2015年の相場は円安相場が続いていましたが、6月頃から中国の上海総合指数が下がりはじめ、7月には取引が中止になるほどになりました。ちょうどその頃、ギリシャの債務問題もあったため、ユーロも大きく乱高下しました。

そして、8月にはさらに中国の株価が下落し、アメリカの株式市場にも影響を及ぼし、日本の株式市場も下落するなど、世界的に連鎖する株安が起こりました。

その結果、大きなリスク回避の動きが強まり、8月には一時1ドル116円をつける大きな円買いが起こったのです。

リスク回避を味方につけよう

せっかくFXをやるなら「リスク回避」と消極的になっているのはもったいありません。

大きく相場が動くときは大きな利益を出すチャンスです。

ドル円相場が大きく下落しそうと思ったときこそ、ショートポジション(「売り」ポジション)を作り、積極的な為替差益を狙っていきましょう。

株価が下落しても利益を上げられるのがFXの強みです。

また、多くの通貨ペアから選べるので、今もっとも強い通貨ペアを買って、もっとも弱い通貨ペアを選ぶことで、さらに大きな利益を狙うことができます。

景気の影響を受けやすい豪ドルを使った豪ドル円は、ドル円よりはるかに大きな下落を見せています。

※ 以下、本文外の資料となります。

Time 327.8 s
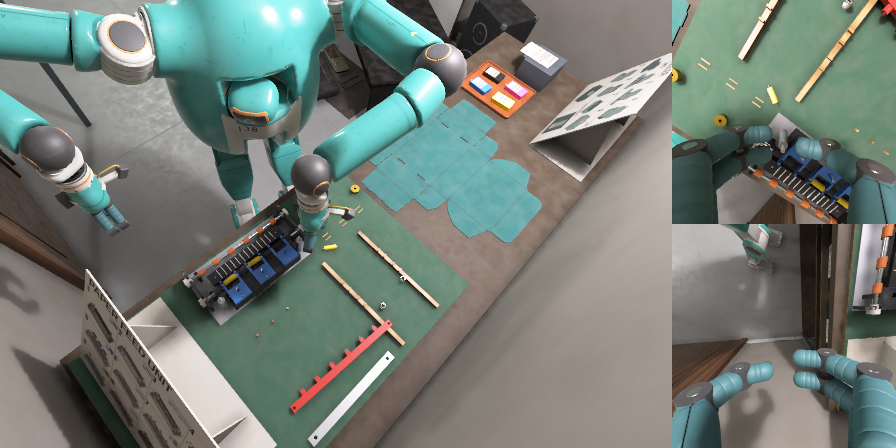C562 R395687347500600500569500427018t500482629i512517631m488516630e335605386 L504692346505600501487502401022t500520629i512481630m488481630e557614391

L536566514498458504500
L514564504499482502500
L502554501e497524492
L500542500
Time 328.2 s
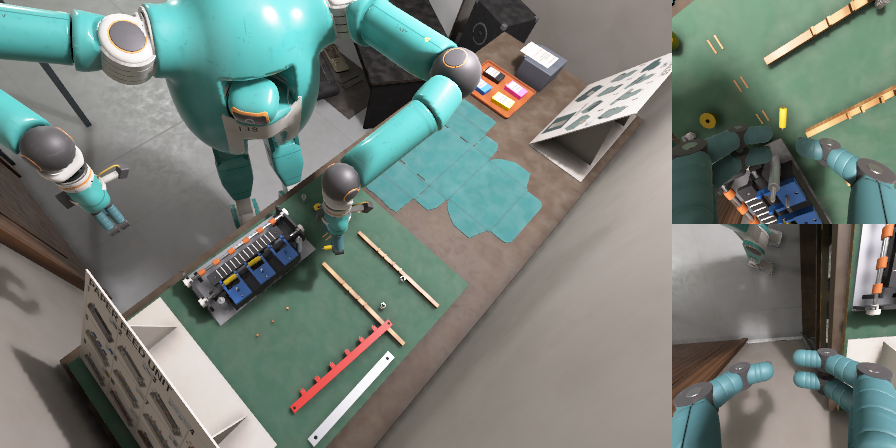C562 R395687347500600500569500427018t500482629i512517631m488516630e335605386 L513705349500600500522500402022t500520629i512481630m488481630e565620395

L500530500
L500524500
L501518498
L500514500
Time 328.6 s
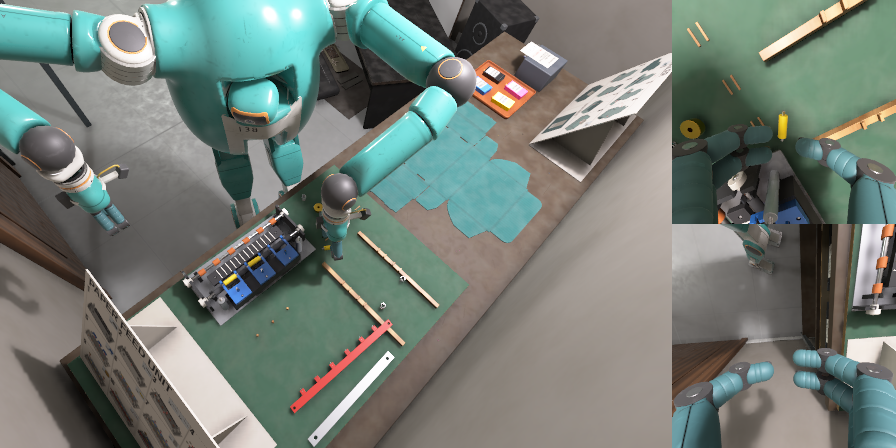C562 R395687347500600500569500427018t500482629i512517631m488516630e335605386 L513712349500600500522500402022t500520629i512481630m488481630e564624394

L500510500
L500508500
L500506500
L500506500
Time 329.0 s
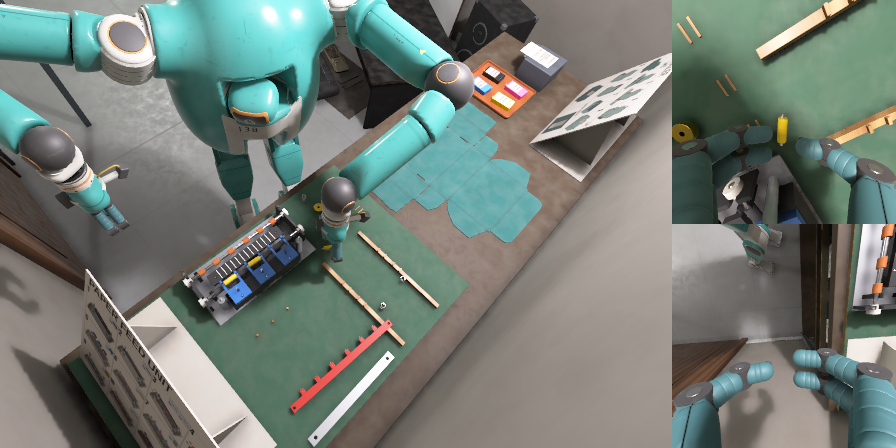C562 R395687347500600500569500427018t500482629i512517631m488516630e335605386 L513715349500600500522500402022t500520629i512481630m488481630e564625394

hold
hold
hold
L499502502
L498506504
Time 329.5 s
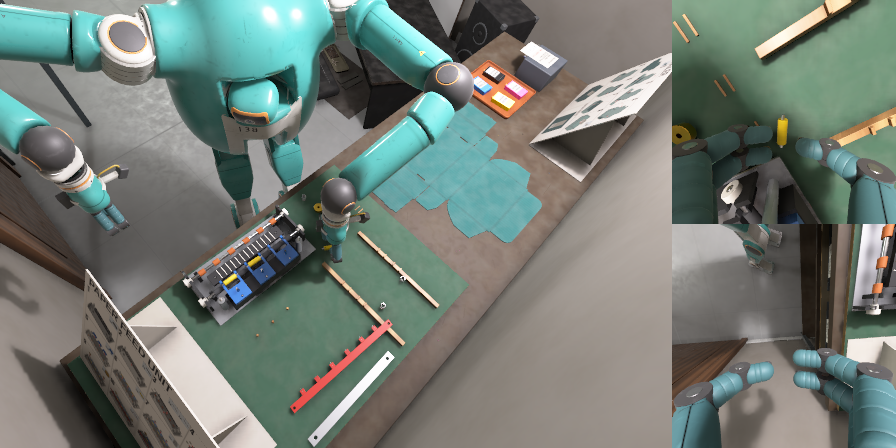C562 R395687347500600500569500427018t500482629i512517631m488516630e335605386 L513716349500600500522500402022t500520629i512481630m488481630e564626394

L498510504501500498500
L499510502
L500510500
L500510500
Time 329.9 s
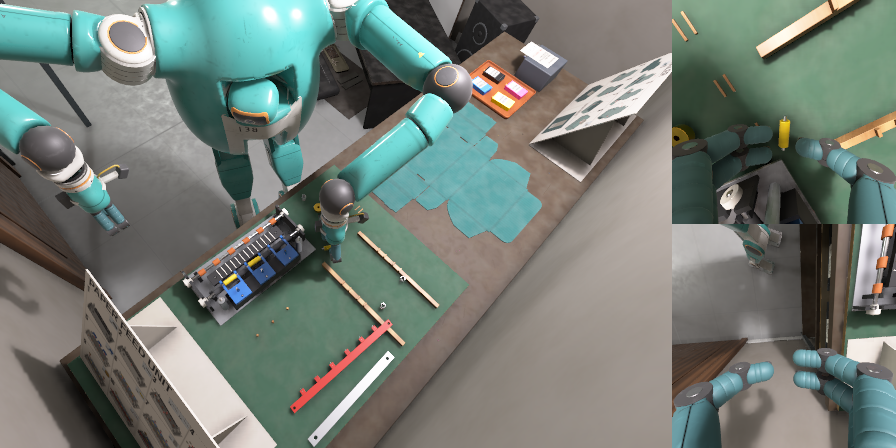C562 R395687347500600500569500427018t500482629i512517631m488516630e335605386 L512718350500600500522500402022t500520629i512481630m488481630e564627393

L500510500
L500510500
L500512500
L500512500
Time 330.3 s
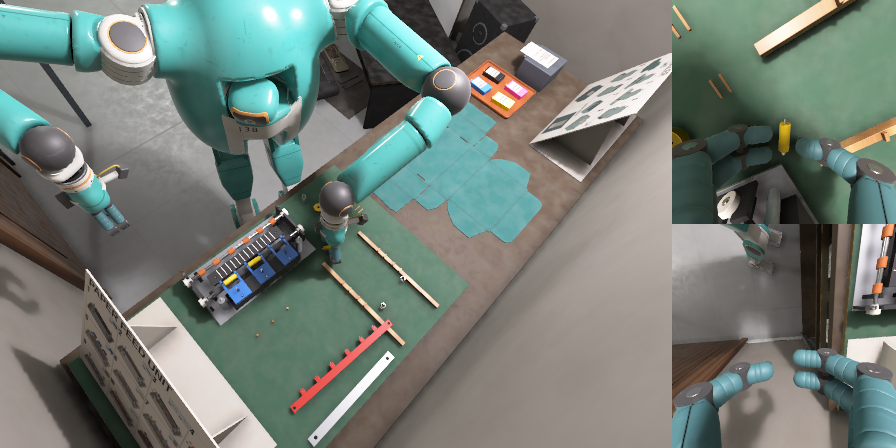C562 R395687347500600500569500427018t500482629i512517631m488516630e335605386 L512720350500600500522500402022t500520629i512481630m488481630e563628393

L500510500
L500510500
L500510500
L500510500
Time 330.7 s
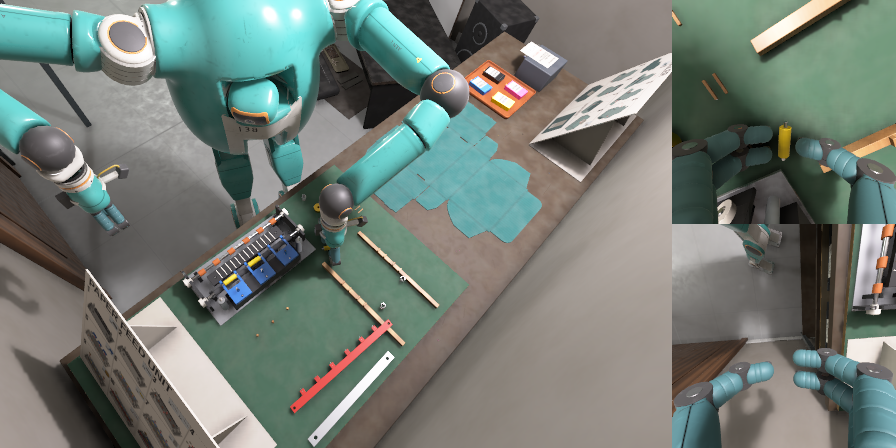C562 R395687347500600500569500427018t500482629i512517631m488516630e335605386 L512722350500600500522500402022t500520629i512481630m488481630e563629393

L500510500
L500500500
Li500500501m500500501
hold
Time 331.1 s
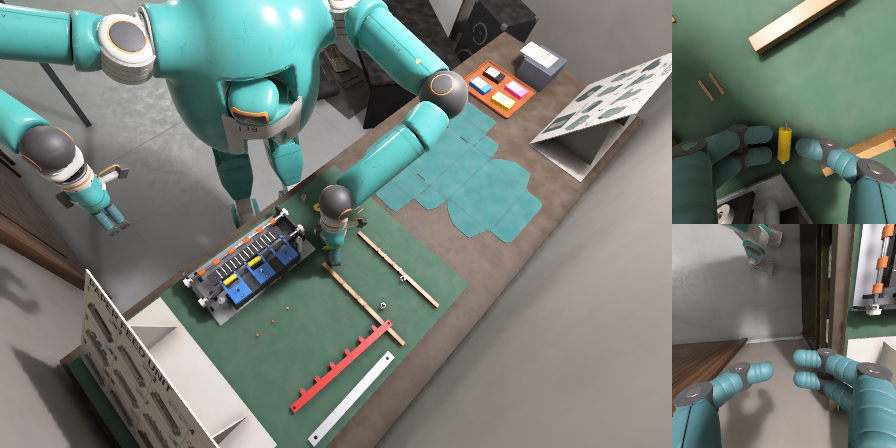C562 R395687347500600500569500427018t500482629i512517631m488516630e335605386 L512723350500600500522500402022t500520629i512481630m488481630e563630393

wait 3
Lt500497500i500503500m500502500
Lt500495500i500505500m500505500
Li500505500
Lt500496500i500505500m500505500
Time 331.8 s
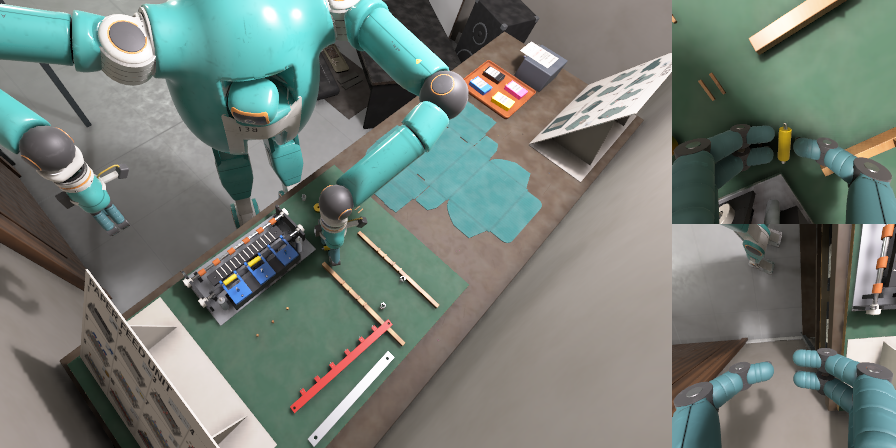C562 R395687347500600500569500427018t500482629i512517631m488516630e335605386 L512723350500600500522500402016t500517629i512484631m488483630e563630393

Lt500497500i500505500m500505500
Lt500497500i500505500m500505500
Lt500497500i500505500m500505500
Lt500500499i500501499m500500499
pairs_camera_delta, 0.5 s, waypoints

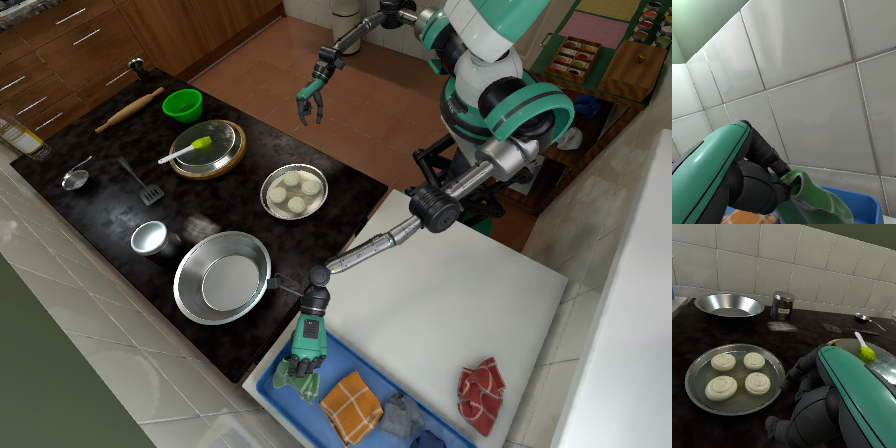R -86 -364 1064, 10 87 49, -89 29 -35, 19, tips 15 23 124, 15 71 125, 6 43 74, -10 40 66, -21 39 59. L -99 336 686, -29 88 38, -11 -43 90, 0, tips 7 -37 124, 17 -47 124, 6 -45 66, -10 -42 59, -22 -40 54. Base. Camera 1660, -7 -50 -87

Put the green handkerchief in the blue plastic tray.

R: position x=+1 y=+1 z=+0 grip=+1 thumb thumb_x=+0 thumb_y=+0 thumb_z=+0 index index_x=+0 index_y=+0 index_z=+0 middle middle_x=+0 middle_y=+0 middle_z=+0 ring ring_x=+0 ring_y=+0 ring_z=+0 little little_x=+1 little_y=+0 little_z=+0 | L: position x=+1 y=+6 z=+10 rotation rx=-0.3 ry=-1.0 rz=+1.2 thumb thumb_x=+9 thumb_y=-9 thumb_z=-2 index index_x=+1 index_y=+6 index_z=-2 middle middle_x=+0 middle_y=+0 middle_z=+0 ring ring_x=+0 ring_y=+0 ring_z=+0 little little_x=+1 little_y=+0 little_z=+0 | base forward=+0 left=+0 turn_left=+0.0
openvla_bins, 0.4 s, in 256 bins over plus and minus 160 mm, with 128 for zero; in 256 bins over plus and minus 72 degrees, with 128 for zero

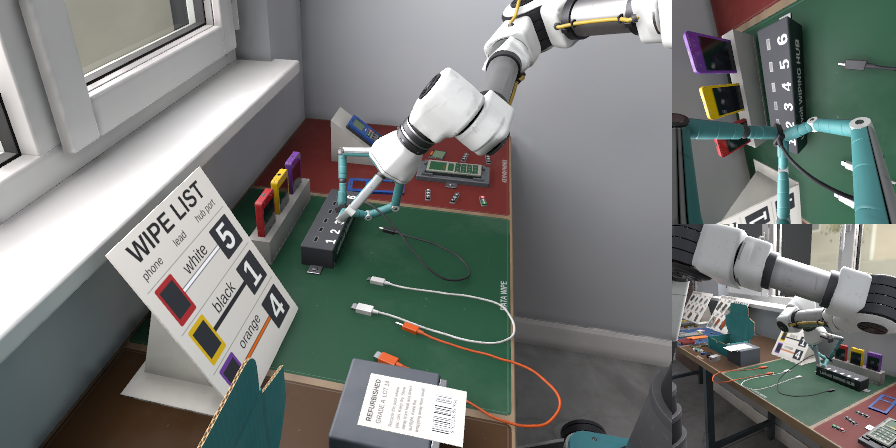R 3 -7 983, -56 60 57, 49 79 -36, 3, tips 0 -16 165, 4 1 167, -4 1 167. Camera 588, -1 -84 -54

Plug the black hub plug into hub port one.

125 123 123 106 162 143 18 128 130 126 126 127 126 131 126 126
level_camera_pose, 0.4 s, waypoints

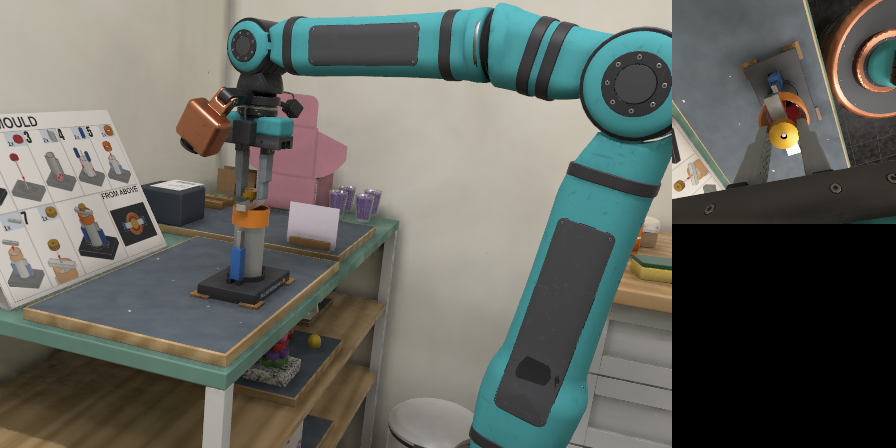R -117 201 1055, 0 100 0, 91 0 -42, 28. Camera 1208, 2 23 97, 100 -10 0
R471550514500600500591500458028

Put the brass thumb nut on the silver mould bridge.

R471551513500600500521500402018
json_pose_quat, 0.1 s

そして、相場が底を打ったと判断できたら、スワップ狙いのロングポジションを仕込むのも良いでしょう。ただし、「落ちてくるナイフはつかむな」という格言もあることから、無理は禁物です。

まとめ

日本円やスイスフランといったリスク回避通貨が買われる理由について見てきました。

2015年1月にはスイスフランが暴騰したことからも、相場に確実はありませんが、テクニカル分析だけでなく、リスク回避などのファンダメンタルズも分析できるようにしていきましょう。